Gracia Morales
Juan Alberto Salvatierra
Piñaki Gómez y Asun Ayllón
Iluminación: Fernando M. Vidal
Grabación musical: Lidia Cortés
Realización técnica de sonido: Isaac Zafra
Vídeo y fotografía: Plano Tetera
Producción ejecutiva: Carlos Gil Company
Todo arranca con una llamada telefónica. Y una petición: “Soy la madre de Laura, una compañera de instituto de su hijo Daniel. Necesito hablar con ustedes”.
A partir de aquí Buenos chicos presenta el encuentro de estos dos desconocidos, un hombre y una mujer anónimos, que, durante cuarenta minutos, irán desvelando su verdad como padres, debatiéndose entre asumir la compleja responsabilidad que dicho rol les otorga y el deseo profundo de proteger a sus hijos. A través de sus palabras se nos irán dibujando los perfiles de Laura y Daniel: dos personajes ausentes de la obra, que encarnan vivencias distintas de la adolescencia; sin embargo, en ambos descubrimos una misma necesidad de integrarse en su grupo social, lo cual agudiza, contradictoriamente, su deseo de independencia y su vulnerabilidad.
La pieza presenta una propuesta discursiva donde, por una parte, se mantiene la fórmula del diálogo clásico, con un ritmo muy ágil, favorecedor de la tensión dramática; a su vez, nos encontramos con la irrupción constante del monólogo interior, que se inserta en la conversación tradicional para permitirnos descubrir la naturaleza más íntima de los personajes, abriendo huecos por los que se quiebra la cuarta pared y el público es interpelado, de algún modo, a involucrarse moralmente en lo que está ocurriendo en escena.
Gracia Morales
El diálogo, las palabras con las que Gracia Morales ha dotado a los dos personajes presentes en el escenario, resuenan plenas de significación, no solamente porque exteriorizan, explicitan emociones, deseos, sueños y pesadillas en unos apartes dolorosos y plenos, sino también por su forma y firma física, por el ritmo con el que los intérpretes atacan cada una de las oraciones a las que se enfrentan.
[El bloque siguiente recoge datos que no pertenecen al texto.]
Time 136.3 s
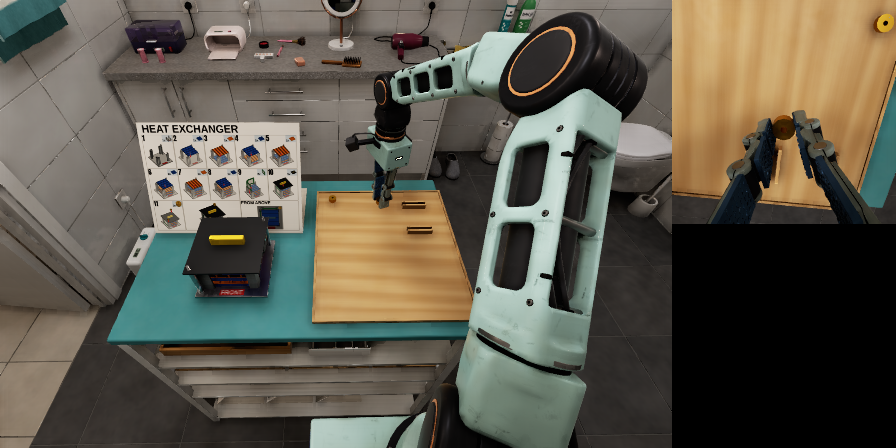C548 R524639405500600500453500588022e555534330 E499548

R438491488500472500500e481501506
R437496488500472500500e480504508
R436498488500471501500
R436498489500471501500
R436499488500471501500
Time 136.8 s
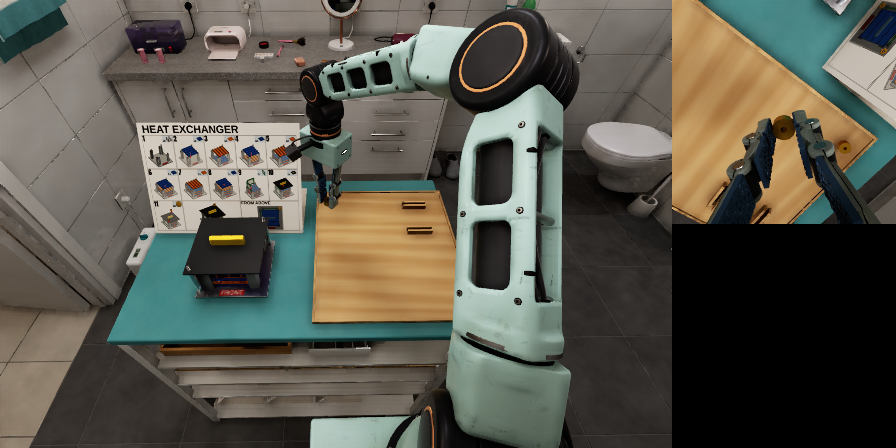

Los personajes aludidos y ausentes en la pieza, tan protagónicos como los que sí que pisan el espacio que comparten espectadores e intérpretes, se materializan en un espacio sonoro difuso, compuesto por retazos de palabras y sonidos que quizá fueron -o quizá no-, pero que apuñalan la fantasía de los personajes que lo imaginan. Desde la primera lectura del texto busqué un leitmotiv musical para el espectáculo. Lo hice así porque en otras piezas de la autora estas referencias musicales son explícitas y significativas. Sin embargo, en estos Buenos chicos, la referencia musical no es explícita, pero sí implícita. La propia autora lo señaló en la primera charla que mantuvimos al respecto: una nana, una canción de cuna. Así, en ciertos momentos del espectáculo, suena, ya sea interpretada al piano o tarareada por los intérpretes, la melodía de Drume, negrita con los ecos de la interpretación del cantante cubano Bola de Nieve.
He desposeído a la partitura coreográfica, a los desplazamientos y movimientos de los intérpretes de todo lo que he considerado superfluo por evidente a través de la palabra. Acciones cotidianas y descriptivas ya recogidas en la palabra no tienen su correlato en la fisicidad del escenario. Las acotaciones explicitadas por los intérpretes en escena no son refrendadas con su movimiento. Esta decisión provoca una tensión de sentido que contribuye -ese es mi deseo e intención- a la generación de una atmósfera dura, descarnada, sin concesiones, en la que los intérpretes Piñaki Gómez y Asun Ayllón, concentran cada una de las intenciones con las que llenan sus acciones y texto.
Dejo para el último lugar en estas palabras sobre mi puesta en escena lo más importante: la experiencia de la emoción. Nada de lo que se oye o se ve tendría sentido si no provoca, si no consigue arañar la emoción de quien escucha y observa. El texto dramático compuesto por Gracia Morales es un texto provocativo en un sentido amplio. Es provocativo porque plantea una situación incómoda, de esas que no queremos presenciar y, por supuesto, menos aún, de esas de las que no queremos ser protagonistas. Es también un texto provocativo porque, eludiendo maniqueísmos -como es habitual en su dramaturgia-, nos emociona y compromete desde los dos extremos del conflicto.